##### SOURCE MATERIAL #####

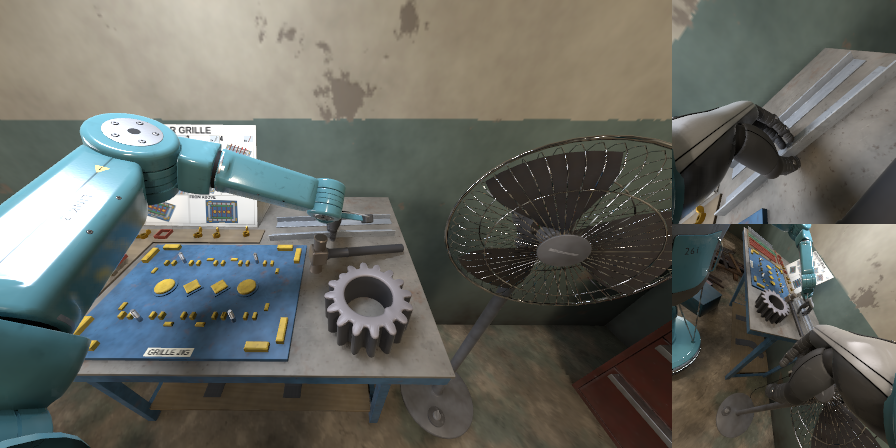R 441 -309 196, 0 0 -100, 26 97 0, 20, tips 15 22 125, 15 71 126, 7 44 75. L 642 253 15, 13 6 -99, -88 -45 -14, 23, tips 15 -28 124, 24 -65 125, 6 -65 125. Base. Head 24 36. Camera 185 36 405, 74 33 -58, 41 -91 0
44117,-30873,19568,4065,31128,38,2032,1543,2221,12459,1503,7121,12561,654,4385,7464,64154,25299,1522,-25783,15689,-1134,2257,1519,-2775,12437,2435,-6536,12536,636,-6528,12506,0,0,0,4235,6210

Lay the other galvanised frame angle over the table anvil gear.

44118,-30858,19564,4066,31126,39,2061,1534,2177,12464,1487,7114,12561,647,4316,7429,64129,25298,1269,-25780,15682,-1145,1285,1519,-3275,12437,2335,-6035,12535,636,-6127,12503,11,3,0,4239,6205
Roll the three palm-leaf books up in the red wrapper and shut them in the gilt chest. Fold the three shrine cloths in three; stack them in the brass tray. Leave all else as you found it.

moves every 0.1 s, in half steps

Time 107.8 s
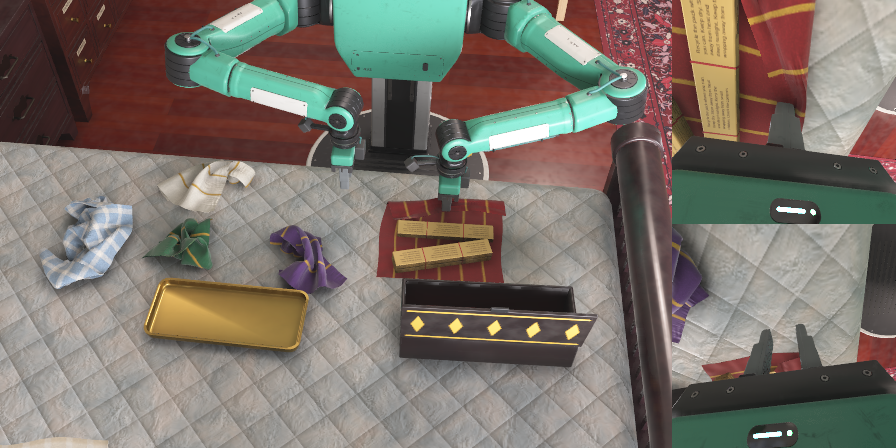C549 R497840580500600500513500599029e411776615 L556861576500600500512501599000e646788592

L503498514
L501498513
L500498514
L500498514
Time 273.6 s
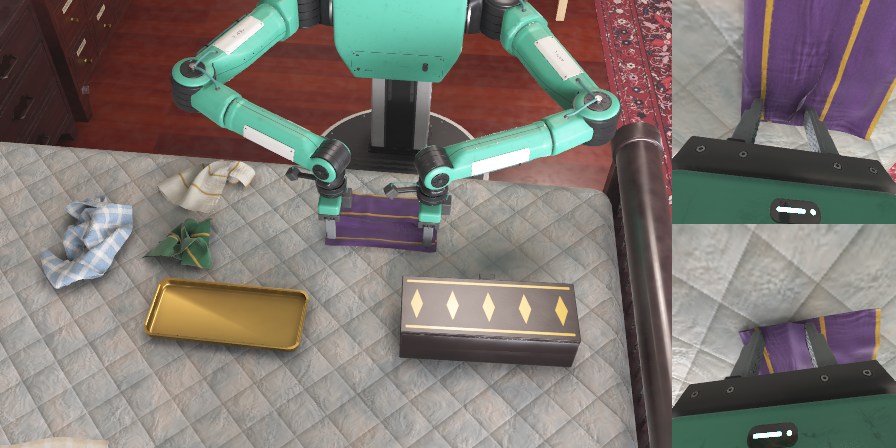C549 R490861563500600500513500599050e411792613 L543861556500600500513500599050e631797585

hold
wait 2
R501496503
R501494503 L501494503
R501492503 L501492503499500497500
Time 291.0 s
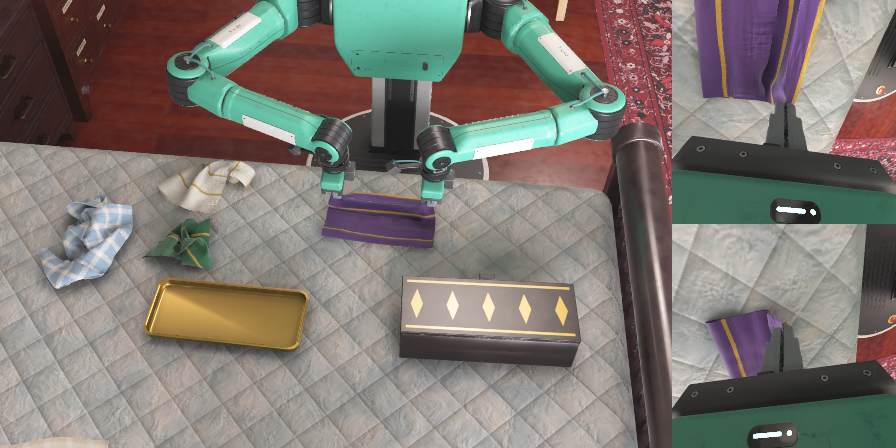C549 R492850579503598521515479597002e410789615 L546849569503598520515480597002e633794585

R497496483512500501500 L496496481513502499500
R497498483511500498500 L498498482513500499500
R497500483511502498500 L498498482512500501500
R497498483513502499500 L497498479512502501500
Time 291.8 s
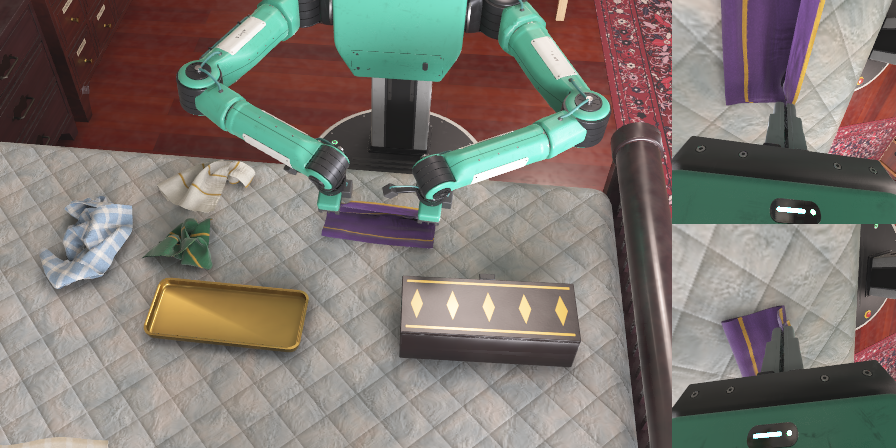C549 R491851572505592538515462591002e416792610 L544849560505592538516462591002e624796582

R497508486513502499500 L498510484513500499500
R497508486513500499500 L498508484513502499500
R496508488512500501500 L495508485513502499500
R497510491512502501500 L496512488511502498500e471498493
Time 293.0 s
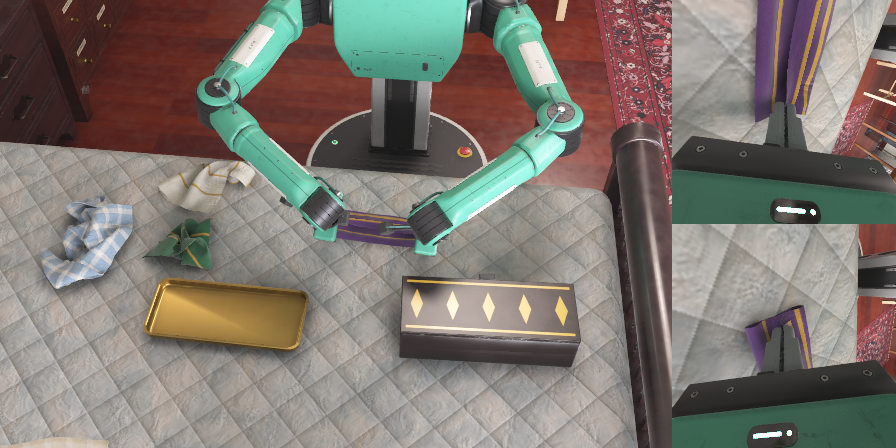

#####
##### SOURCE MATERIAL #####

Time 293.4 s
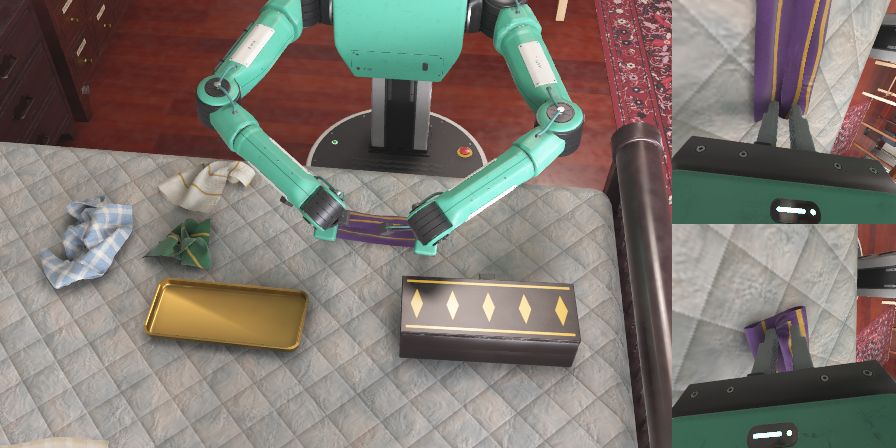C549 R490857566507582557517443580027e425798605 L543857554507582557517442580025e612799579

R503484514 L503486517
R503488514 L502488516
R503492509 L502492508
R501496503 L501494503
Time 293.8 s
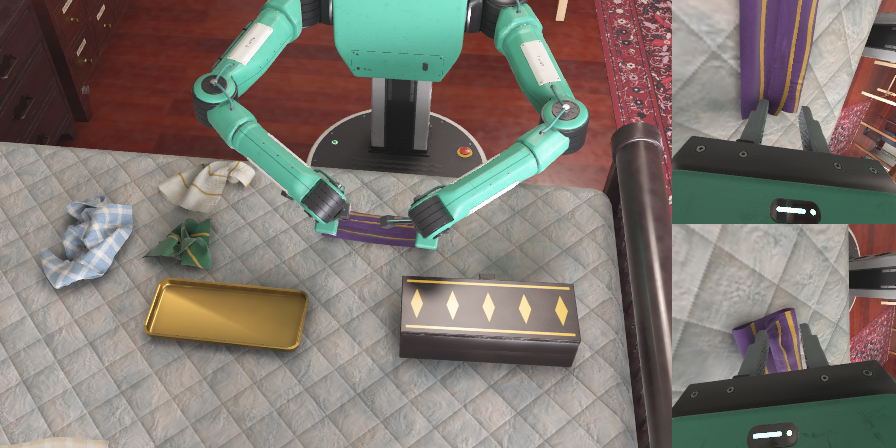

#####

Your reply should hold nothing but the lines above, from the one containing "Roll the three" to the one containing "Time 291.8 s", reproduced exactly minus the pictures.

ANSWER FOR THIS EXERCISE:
Roll the three palm-leaf books up in the red wrapper and shut them in the gilt chest. Fold the three shrine cloths in three; stack them in the brass tray. Leave all else as you found it.

moves every 0.1 s, in half steps

Time 107.8 s
C549 R497840580500600500513500599029e411776615 L556861576500600500512501599000e646788592

L503498514
L501498513
L500498514
L500498514
Time 273.6 s
C549 R490861563500600500513500599050e411792613 L543861556500600500513500599050e631797585

hold
wait 2
R501496503
R501494503 L501494503
R501492503 L501492503499500497500
Time 291.0 s
C549 R492850579503598521515479597002e410789615 L546849569503598520515480597002e633794585

R497496483512500501500 L496496481513502499500
R497498483511500498500 L498498482513500499500
R497500483511502498500 L498498482512500501500
R497498483513502499500 L497498479512502501500
Time 291.8 s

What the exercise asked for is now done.